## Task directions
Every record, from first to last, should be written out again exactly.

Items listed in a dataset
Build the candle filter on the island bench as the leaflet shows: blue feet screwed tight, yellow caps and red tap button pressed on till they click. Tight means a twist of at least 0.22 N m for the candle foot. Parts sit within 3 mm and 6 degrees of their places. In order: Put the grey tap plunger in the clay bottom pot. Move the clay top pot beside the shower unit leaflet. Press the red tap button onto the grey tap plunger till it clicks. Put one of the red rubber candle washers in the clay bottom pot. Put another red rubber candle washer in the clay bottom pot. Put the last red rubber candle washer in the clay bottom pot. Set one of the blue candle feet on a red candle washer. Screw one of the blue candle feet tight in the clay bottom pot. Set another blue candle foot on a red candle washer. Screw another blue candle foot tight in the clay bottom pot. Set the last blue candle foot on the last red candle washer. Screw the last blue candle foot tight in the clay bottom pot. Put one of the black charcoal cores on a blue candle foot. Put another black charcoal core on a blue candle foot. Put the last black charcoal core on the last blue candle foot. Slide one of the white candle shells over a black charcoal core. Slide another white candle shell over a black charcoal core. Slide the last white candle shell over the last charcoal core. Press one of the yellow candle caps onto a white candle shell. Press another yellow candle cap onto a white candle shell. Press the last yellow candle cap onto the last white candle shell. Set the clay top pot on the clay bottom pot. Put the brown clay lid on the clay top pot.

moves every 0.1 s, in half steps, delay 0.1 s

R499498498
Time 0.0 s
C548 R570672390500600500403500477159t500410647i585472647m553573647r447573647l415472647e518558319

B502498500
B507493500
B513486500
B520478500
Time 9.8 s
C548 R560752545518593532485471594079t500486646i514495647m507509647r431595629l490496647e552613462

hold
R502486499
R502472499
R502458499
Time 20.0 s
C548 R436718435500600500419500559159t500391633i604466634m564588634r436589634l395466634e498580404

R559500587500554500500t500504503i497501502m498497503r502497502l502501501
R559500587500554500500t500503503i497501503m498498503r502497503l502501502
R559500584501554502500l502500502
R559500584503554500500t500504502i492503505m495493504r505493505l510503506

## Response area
Build the candle filter on the island bench as the leaflet shows: blue feet screwed tight, yellow caps and red tap button pressed on till they click. Tight means a twist of at least 0.22 N m for the candle foot. Parts sit within 3 mm and 6 degrees of their places. In order: Put the grey tap plunger in the clay bottom pot. Move the clay top pot beside the shower unit leaflet. Press the red tap button onto the grey tap plunger till it clicks. Put one of the red rubber candle washers in the clay bottom pot. Put another red rubber candle washer in the clay bottom pot. Put the last red rubber candle washer in the clay bottom pot. Set one of the blue candle feet on a red candle washer. Screw one of the blue candle feet tight in the clay bottom pot. Set another blue candle foot on a red candle washer. Screw another blue candle foot tight in the clay bottom pot. Set the last blue candle foot on the last red candle washer. Screw the last blue candle foot tight in the clay bottom pot. Put one of the black charcoal cores on a blue candle foot. Put another black charcoal core on a blue candle foot. Put the last black charcoal core on the last blue candle foot. Slide one of the white candle shells over a black charcoal core. Slide another white candle shell over a black charcoal core. Slide the last white candle shell over the last charcoal core. Press one of the yellow candle caps onto a white candle shell. Press another yellow candle cap onto a white candle shell. Press the last yellow candle cap onto the last white candle shell. Set the clay top pot on the clay bottom pot. Put the brown clay lid on the clay top pot.

moves every 0.1 s, in half steps, delay 0.1 s

R499498498
Time 0.0 s
C548 R570672390500600500403500477159t500410647i585472647m553573647r447573647l415472647e518558319

B502498500
B507493500
B513486500
B520478500
Time 9.8 s
C548 R560752545518593532485471594079t500486646i514495647m507509647r431595629l490496647e552613462

hold
R502486499
R502472499
R502458499
Time 20.0 s
C548 R436718435500600500419500559159t500391633i604466634m564588634r436589634l395466634e498580404

R559500587500554500500t500504503i497501502m498497503r502497502l502501501
R559500587500554500500t500503503i497501503m498498503r502497503l502501502
R559500584501554502500l502500502
R559500584503554500500t500504502i492503505m495493504r505493505l510503506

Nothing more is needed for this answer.